Available Dust Maps

Two-Dimensional Dust Maps

SFD

A two-dimensional map of dust reddening across the entire sky. The “SFD” dust map is based on far-infrared emission of dust. The authors model the temperature and optical depth of the dust, and then calibrate a relationship between the dust’s far-infrared optical depth and optical reddening. This calibration was updated by Schlafly & Finkbeiner (2011).

In order to convert SFD values of E(B-V) to extinction, one should use the conversions provided in Table 6 of Schlafly & Finkbeiner (2011).

Reference: Schlegel, Finkbeiner & Davis (1998)

Recalibration: Schlafly & Finkbeiner (2011)

Planck

Two-dimensional maps of dust reddening across the entire sky. The Planck Collaboration (2013) fits a modified blackbody dust emission model to the Planck and IRAS far-infrared maps, and provides three different conversions to dust reddening.

The three maps provided by Planck Collaboration (2013) are based on:

  1. τ353: dust optical depth at 353 GHz.
  2. ℛ: thermal dust radiance.
  3. A recommende extragalactic reddening estimate, based on thermal dust radiance, but with point sources removed.

Reference: Planck Collaboration (2013)

Website: Planck Explanatory Supplement

Burstein & Heiles

Primarily of historical interest, the Burstein & Heiles (1982) dust reddening maps are derived from HI column density and galaxy counts.

Reference: Burstein & Heiles (1982)

Three-Dimensional Dust Maps

Bayestar

A three-dimensional map of Milky Way dust reddening, covering the three quarters of the sky north of a declination of -30°. The map is probabilistic. containing samples of the reddening along each line of sight. The “Bayestar” dust map is inferred from stellar photometry of 800 million stars observed by Pan-STARRS 1, and 2MASS photometry for a quarter of the stars.

There are two versions of Bayestar, called Bayestar17 and Bayestar15 here.
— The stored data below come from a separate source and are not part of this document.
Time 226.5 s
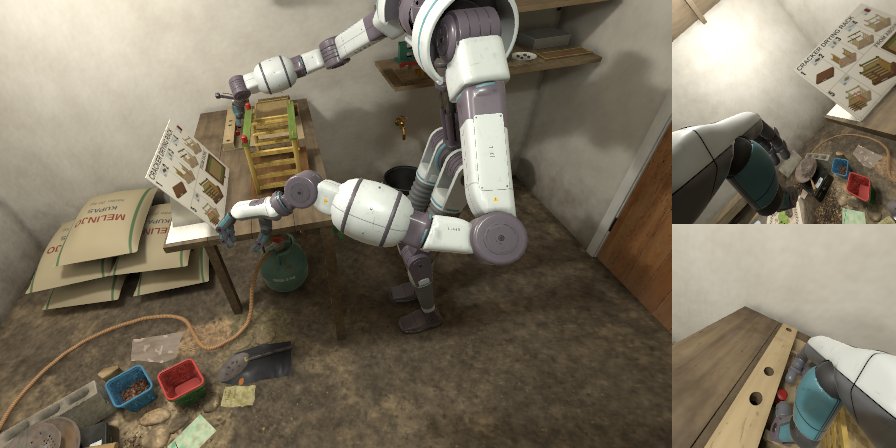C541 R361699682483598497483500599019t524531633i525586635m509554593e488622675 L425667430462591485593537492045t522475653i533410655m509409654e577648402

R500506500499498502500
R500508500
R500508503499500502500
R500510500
By default, `dustmaps`_ will use the latest version, Bayestar17, although the earlier version of the map can be selected by providing the keyword argument `version='bayestar2015'`_ in routines such as `dustmaps.bayestar.fetch`_, `dustmaps.bayestar.BayestarQuery`_ and `dustmaps.bayestar.BayestarWebQuery`_.
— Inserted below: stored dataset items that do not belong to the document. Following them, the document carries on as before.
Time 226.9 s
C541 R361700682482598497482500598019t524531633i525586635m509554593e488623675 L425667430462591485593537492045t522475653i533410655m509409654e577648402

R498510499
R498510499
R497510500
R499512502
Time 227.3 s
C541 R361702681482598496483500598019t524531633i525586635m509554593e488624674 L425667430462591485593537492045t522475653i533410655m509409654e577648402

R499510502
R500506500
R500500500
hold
Bayestar17 reports reddening in an arbitrary unit that can be converted to extinction in different bands using the coefficients given in Table 1 of Green, Schlafly, Finkbeiner et al. (2018).
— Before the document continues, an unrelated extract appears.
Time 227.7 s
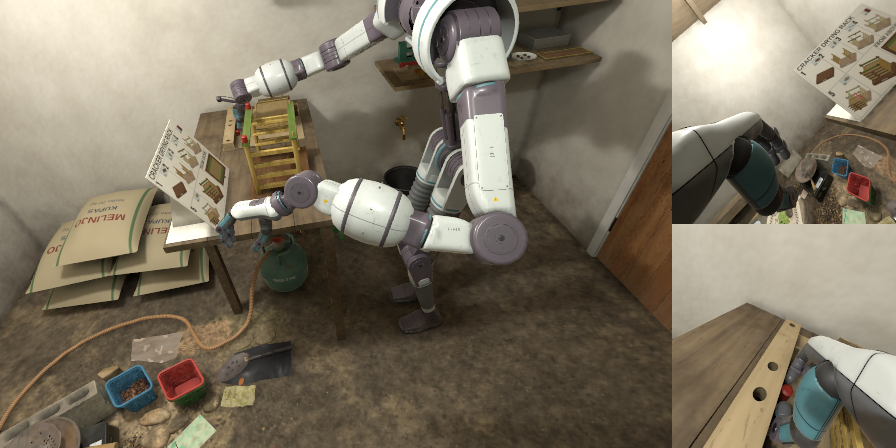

Bayestar15 reports reddening in the same units as those used by SFD. Therefore, in order to convert Bayestar15 reddenings to extinction in different bands, one should use the conversions provided in Table 6 of Schlafly & Finkbeiner (2011).

References: Green, Schlafly, Finkbeiner et al. (2018), Green, Schlafly, Finkbeiner et al. (2015)

Website: argonaut.skymaps.info

Chen et al. (2014)

A three-dimensional map of dust extinction in the Galactic anticenter. The map covers about 6000 deg2, from 140° < ℓ < 240° and -60° < b < 40°, and is based on stellar photometry from the Xuyi Schmidt Telescope Photometric Survey of the Galactic Anticentre (XSTPS-GAC), 2MASS and WISE. The map has an angular resolution of 3 to 9 arcminutes, and reports r-band extinction, along with Gaussian error estimates.

Reference: Chen et al. (2014)

Website: http://lamost973.pku.edu.cn

IPHAS

A three-dimensional map of Milky Way dust extinction, covering a 10°-thick strip of the Galactic plane, between 30° < ℓ < 120°. The map is probabilistic, containing samples of the cumulative extinction along each line of sight. The map is based on IPHAS imaging of stars. The map returns A0, the monochromatic extinction.

Reference: Sale et al. (2014)

Website: www.iphas.org/extinction

Marshall et al. (2006)

A three-dimensional map of Milky Way dust extinction, covering a 10°-thick strip of the Galactic plane, between -100° < ℓ < 100°. The map is contains 2MASS Ks-band extinctions with a Gaussian uncertainty estimates. The map is based on a comparison of 2MASS colors of stars with expectations from the Besançon model of the Galaxy.